Il capo negoziatore dell’Unione Europea, Michel Barnier, ieri si chiedeva per quale motivo l’Ue dovrebbe estendere i negoziati; ci avvisava anche che “il rischio di un’uscita senza accordo non è mai stato così alto”. Soprattutto segnalava il rischio di un’uscita per “un incidente”. Ogni dichiarazione, ovviamente, deve essere interpretata alla luce del negoziato in corso e ieri se ne sono sentite tante. Angela Merkel ribadiva che l’obiettivo europeo è “un’uscita ordinata” e poi avvertiva che il voto di martedì rende questa opzione più difficile. Altre fonti sostenevano che Angela Merkel ritenga che concedere un’estensione fino alla fine di giugno, con un nuovo Parlamento europeo, sarebbe facile. Siccome è una decisione politica potrebbe essere opportuno non lasciarla a un Parlamento e a una Commissione in scadenza e probabilmente non così rappresentativi della realtà politica europea. Per il leader del partito liberale europeo, Guy Verhofstadt, concedere un’estensione, “anche solo di 24 ore”, invece, sarebbe un errore.

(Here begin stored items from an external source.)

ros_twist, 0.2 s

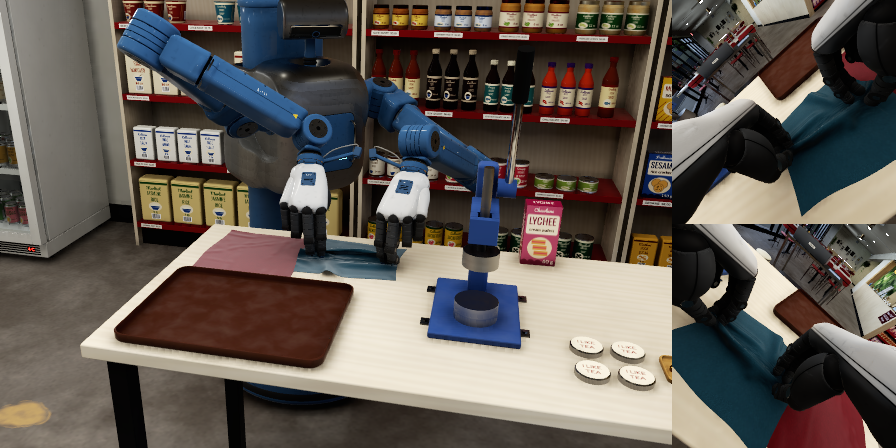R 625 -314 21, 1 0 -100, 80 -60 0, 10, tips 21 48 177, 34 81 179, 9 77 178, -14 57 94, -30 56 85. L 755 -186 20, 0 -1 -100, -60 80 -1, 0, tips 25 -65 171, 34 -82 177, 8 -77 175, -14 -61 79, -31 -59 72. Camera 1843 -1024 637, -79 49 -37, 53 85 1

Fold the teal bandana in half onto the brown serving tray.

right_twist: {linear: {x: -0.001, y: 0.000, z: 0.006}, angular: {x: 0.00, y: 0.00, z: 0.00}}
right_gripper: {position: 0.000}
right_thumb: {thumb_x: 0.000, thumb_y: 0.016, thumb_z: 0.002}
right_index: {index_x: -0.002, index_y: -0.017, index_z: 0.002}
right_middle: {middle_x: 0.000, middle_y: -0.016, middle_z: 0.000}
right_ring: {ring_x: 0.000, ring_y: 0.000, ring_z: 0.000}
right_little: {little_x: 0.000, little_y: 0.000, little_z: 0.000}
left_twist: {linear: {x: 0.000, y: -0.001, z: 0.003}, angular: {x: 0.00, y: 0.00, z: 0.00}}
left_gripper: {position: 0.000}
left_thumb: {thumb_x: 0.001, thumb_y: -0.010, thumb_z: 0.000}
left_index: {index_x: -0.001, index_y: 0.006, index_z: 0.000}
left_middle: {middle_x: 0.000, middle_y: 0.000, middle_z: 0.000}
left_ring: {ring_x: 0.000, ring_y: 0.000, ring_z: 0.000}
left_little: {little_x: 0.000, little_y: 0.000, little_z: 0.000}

Torniamo ai possibili scenari. A meno di concessioni significative da una delle due parti non si comprende, allo stato attuale, quale possa essere un punto comune tra Unione Europea e Regno Unito. Dopo tre anni è lecito pensare che forse questo punto comune non esista; a meno che appunto una delle due parti non alzi bandiera bianca. È sempre possibile che ci sia un’altra estensione. Un tempo in cui in Gran Bretagna si potrebbero fare nuove elezioni, con un Parlamento diverso per nuovi negoziati, o un secondo referendum. Tutto molto facile in teoria, ma meno nella pratica. Per esempio, non è chiaro quale potrebbe essere il quesito del secondo referendum: una mera riproposizione del primo? Un’alternativa tra l’ultimo accordo e un no deal? Politicamente sarebbe comunque impegnativo rimangiarsi l’esito del primo.

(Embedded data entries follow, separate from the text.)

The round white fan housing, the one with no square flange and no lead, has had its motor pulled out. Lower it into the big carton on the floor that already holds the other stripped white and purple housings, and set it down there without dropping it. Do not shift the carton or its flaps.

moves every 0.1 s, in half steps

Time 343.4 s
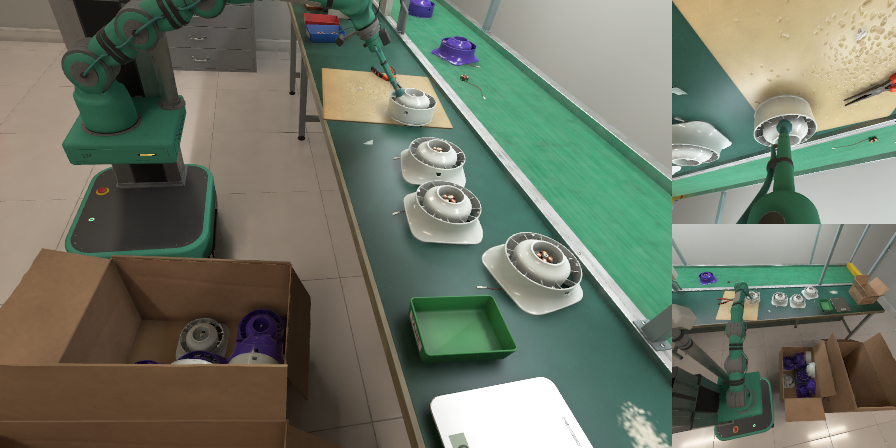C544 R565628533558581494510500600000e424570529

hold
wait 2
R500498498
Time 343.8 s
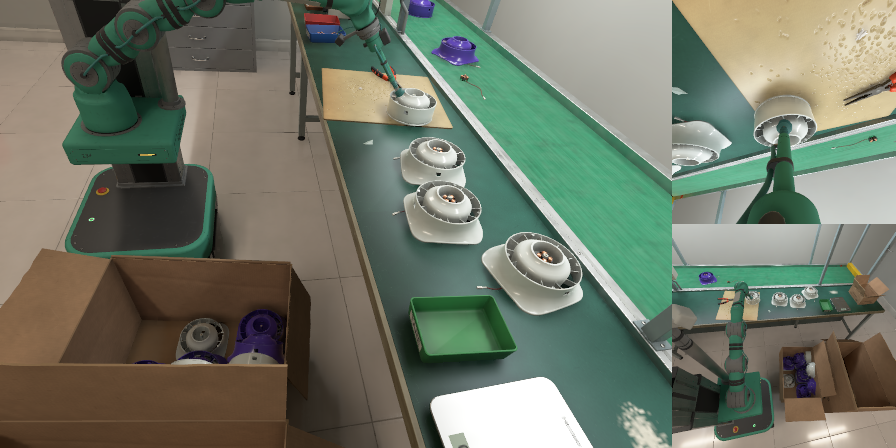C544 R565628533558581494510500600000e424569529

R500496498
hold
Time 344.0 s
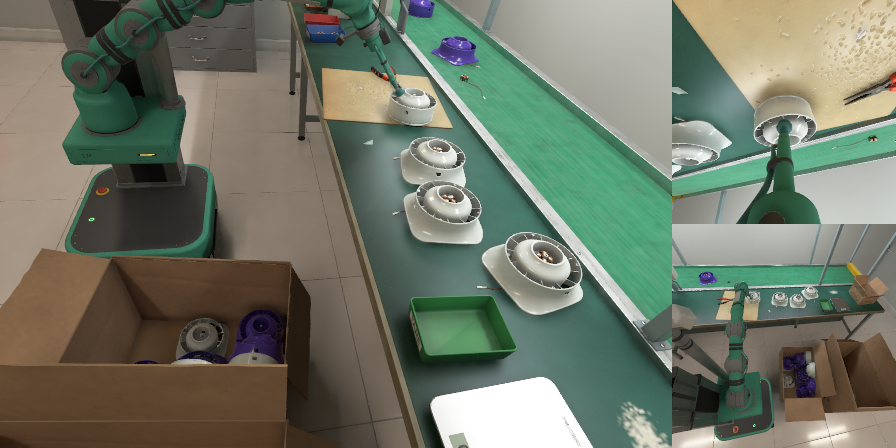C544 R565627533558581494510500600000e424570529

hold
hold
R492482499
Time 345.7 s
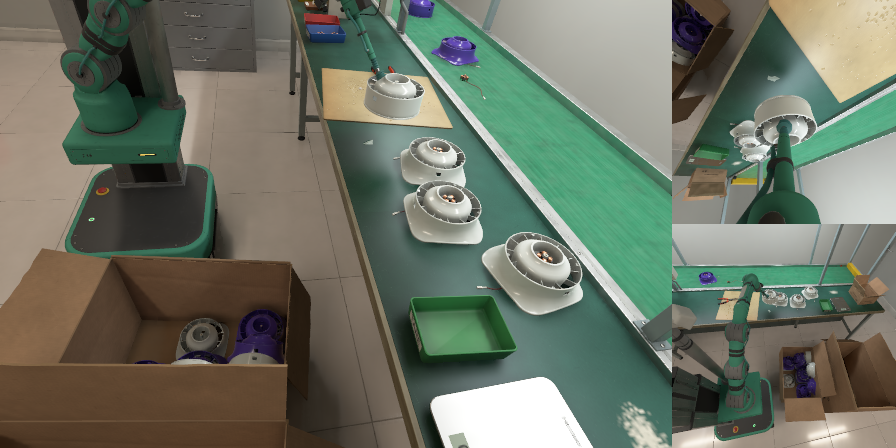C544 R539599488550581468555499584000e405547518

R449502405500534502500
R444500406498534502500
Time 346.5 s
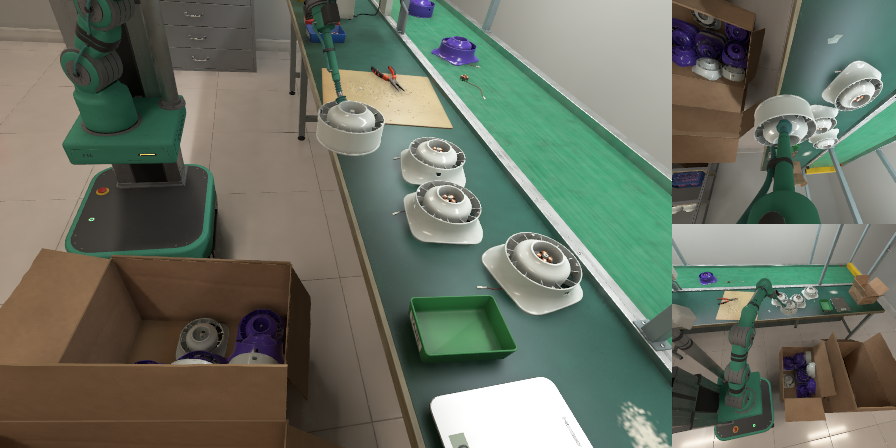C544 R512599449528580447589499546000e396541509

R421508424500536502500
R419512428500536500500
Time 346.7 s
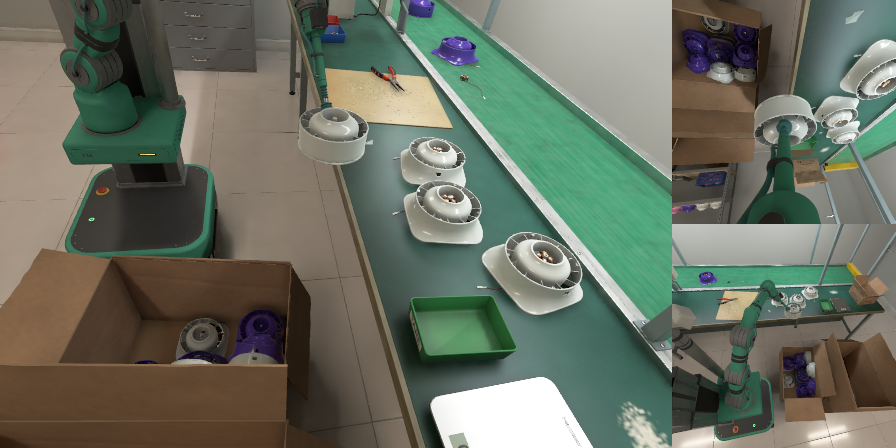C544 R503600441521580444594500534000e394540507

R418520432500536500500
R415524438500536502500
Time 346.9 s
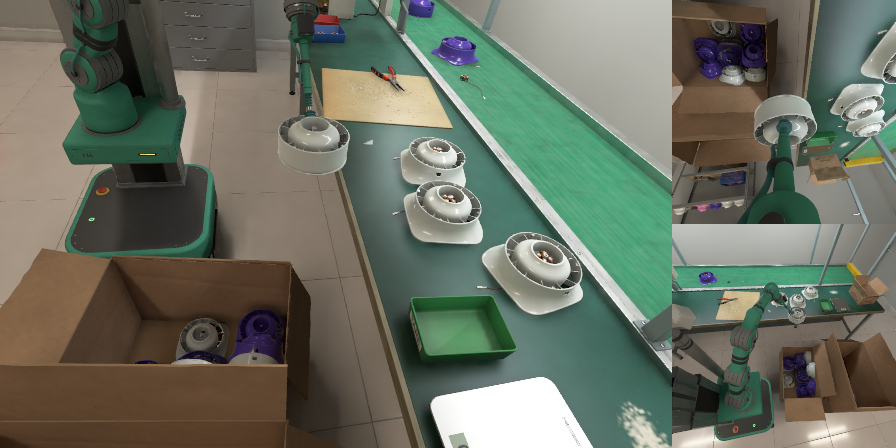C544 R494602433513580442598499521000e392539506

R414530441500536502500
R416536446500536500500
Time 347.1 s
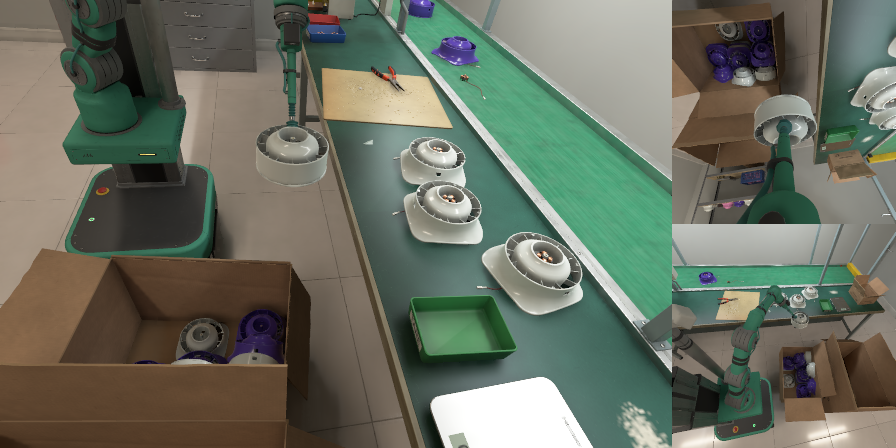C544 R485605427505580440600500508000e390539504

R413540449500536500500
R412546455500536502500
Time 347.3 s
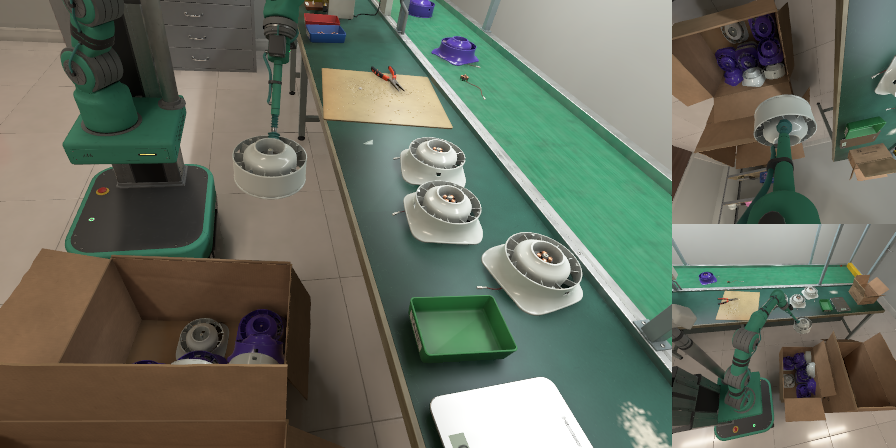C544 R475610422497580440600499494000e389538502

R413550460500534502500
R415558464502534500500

È possibile che ci sia un’altra estensione; è possibile che il Regno Unito si imbarchi in un’altra campagna elettorale estenuante dall’esito comunque imponderabile nonostante l’ennesima elezione dipinta come un rigore a porta vuota. È possibile che l’Unione Europea si irrigidisca e chieda che venga rispettato il termine del 29 marzo. Noi vorremmo ritornare alle parole di Barnier, in particolare al rischio di un’uscita senza accordo per un “incidente”. Lentamente si rischia di infilarsi nel vicolo cieco del 29 marzo con, magari, entrambe le parti convinte che alla fine qualcuno ceda.

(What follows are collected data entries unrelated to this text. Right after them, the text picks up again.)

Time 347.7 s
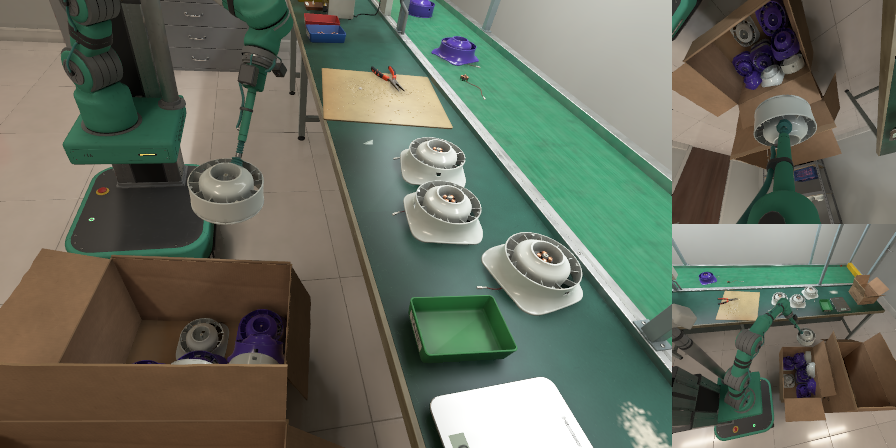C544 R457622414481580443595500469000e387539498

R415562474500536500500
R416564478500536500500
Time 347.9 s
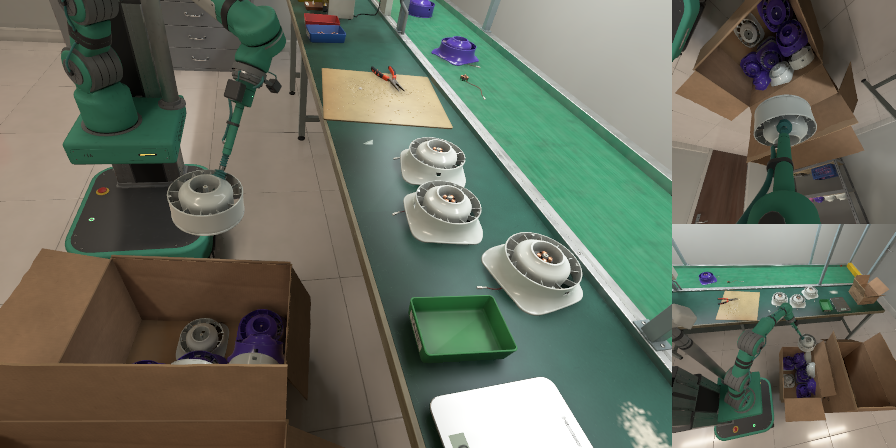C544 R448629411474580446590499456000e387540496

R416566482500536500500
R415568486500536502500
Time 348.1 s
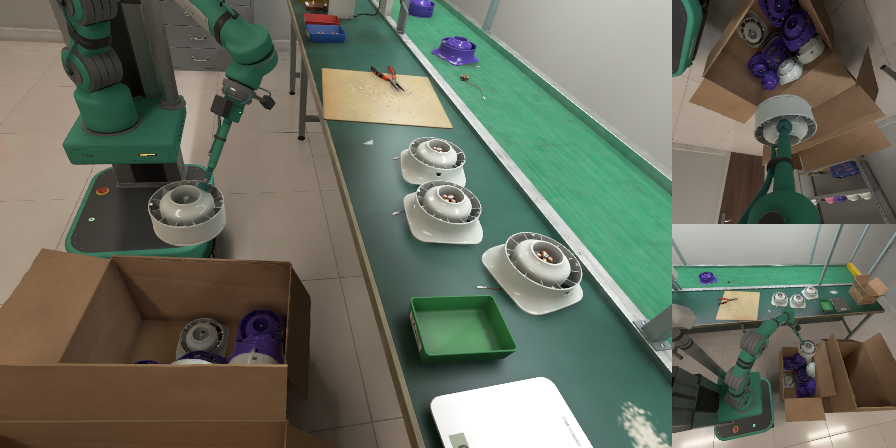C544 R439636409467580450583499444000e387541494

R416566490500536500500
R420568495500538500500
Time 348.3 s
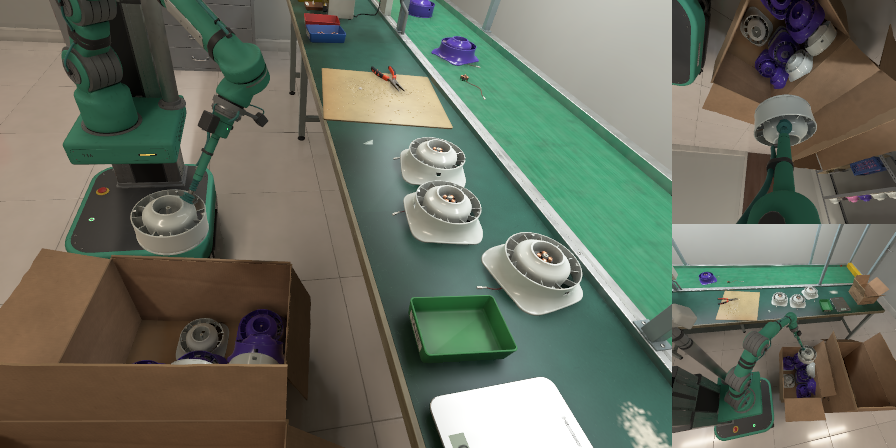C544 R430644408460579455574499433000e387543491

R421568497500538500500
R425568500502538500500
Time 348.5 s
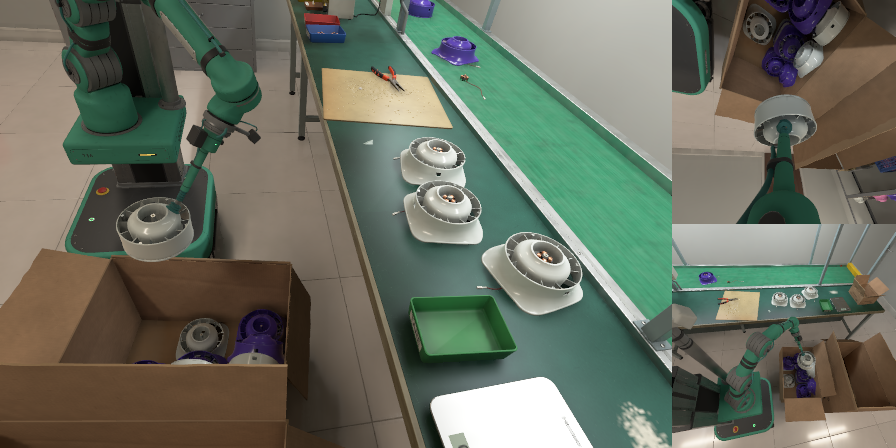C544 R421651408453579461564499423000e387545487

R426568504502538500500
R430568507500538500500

Nessuno vuole un’uscita disordinata, ma intanto i margini si assottigliano, le opzioni si esauriscono e il rischio è che tutto, all’ultimo secondo, si riduca in una scelta tra un accordo ritenuto cattivo e un non accordo con, sullo sfondo, un voto “certificato” per l’uscita. Nel frattempo nelle ultime settimane si allunga la lista dei provvedimenti, dalle banche ai dazi, per evitare gli effetti più nefasti di un’uscita senza accordo; forse è tutta materia “negoziale”, ma intanto qualcuno mette qualche pezza dove può.
Scegliamo di prendere al loro valore “facciale” le parole di Barnier in particolare alla voce “incidente”. Nel caos attuale dopo tre anni dal referendum è uno scenario con forse cui non si può più non fare i conti.